Documentation
¶
Overview ¶
Package gguf provides GGUF file format parsing and writing. (Stability: stable)
Package gguf implements a pure-Go parser for the GGUF v3 model format used by llama.cpp. It reads metadata key-value pairs and tensor descriptors from a GGUF file without loading tensor data into memory.
Index ¶
- Constants
- func DetectActualArchitecture(f *File, declared string) string
- func ExtractTokenizer(f *File) (*tokenizer.BPETokenizer, error)
- func LoadTensors(f *File, r io.ReadSeeker) (map[string]*tensor.TensorNumeric[float32], error)
- func LoadTensorsMmap(f *File, mapped []byte) (map[string]*tensor.TensorNumeric[float32], error)
- func LoadTensorsMmapSplit(sf *SplitFile, mappedShards [][]byte) (map[string]*tensor.TensorNumeric[float32], error)
- func LoadTensorsSplit(sf *SplitFile, readers []*os.File) (map[string]*tensor.TensorNumeric[float32], error)
- func MapTensorName(arch string, ggufName string) string
- func QuantizeToFP8E4M3(tensors map[string]*tensor.TensorNumeric[float32]) (map[string]*tensor.TensorNumeric[float32], error)
- func SplitMergedGateUp(tensors map[string]*tensor.TensorNumeric[float32], cfg *ModelConfig) error
- func SplitMergedQKV(tensors map[string]*tensor.TensorNumeric[float32], cfg *ModelConfig) error
- func TensorByteSize(typ GGMLType, numElements int) (int, error)
- type File
- type GGMLType
- type ModelConfig
- type SplitFile
- type TensorInfo
Constants ¶
const ( TypeUint8 uint32 = 0 TypeInt8 uint32 = 1 TypeUint16 uint32 = 2 TypeInt16 uint32 = 3 TypeUint32 uint32 = 4 TypeInt32 uint32 = 5 TypeFloat32 uint32 = 6 TypeBool uint32 = 7 TypeString uint32 = 8 TypeArray uint32 = 9 TypeUint64 uint32 = 10 TypeInt64 uint32 = 11 TypeFloat64 uint32 = 12 )
GGUF metadata value types.
const Magic uint32 = 0x46554747 // "GGUF" in little-endian
Magic is the GGUF file magic number ("GGUF" in little-endian).
Variables ¶
This section is empty.
Functions ¶
func DetectActualArchitecture ¶ added in v1.23.0
DetectActualArchitecture checks GGUF metadata to detect models that declare one architecture but are actually a different model family.
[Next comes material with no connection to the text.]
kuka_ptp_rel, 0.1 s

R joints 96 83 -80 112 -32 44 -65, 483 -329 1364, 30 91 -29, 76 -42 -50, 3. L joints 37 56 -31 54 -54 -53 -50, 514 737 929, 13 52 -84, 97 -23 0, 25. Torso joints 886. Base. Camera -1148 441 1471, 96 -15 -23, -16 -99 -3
For example, Mistral GGUF files declare general.architecture = "llama" but are identified by their model name, tokenizer pre-processor, or vocabulary size.
func ExtractTokenizer ¶
func ExtractTokenizer(f *File) (*tokenizer.BPETokenizer, error)
ExtractTokenizer builds a BPETokenizer from GGUF metadata. GGUF files store tokenizer data under the "tokenizer.ggml.*" metadata keys.
func LoadTensors ¶
func LoadTensors(f *File, r io.ReadSeeker) (map[string]*tensor.TensorNumeric[float32], error)
LoadTensors reads tensor data from a parsed GGUF file and returns them as float32 tensors keyed by name. Quantized tensors (Q4_0, Q8_0) are stored using their native quantized storage types for memory efficiency.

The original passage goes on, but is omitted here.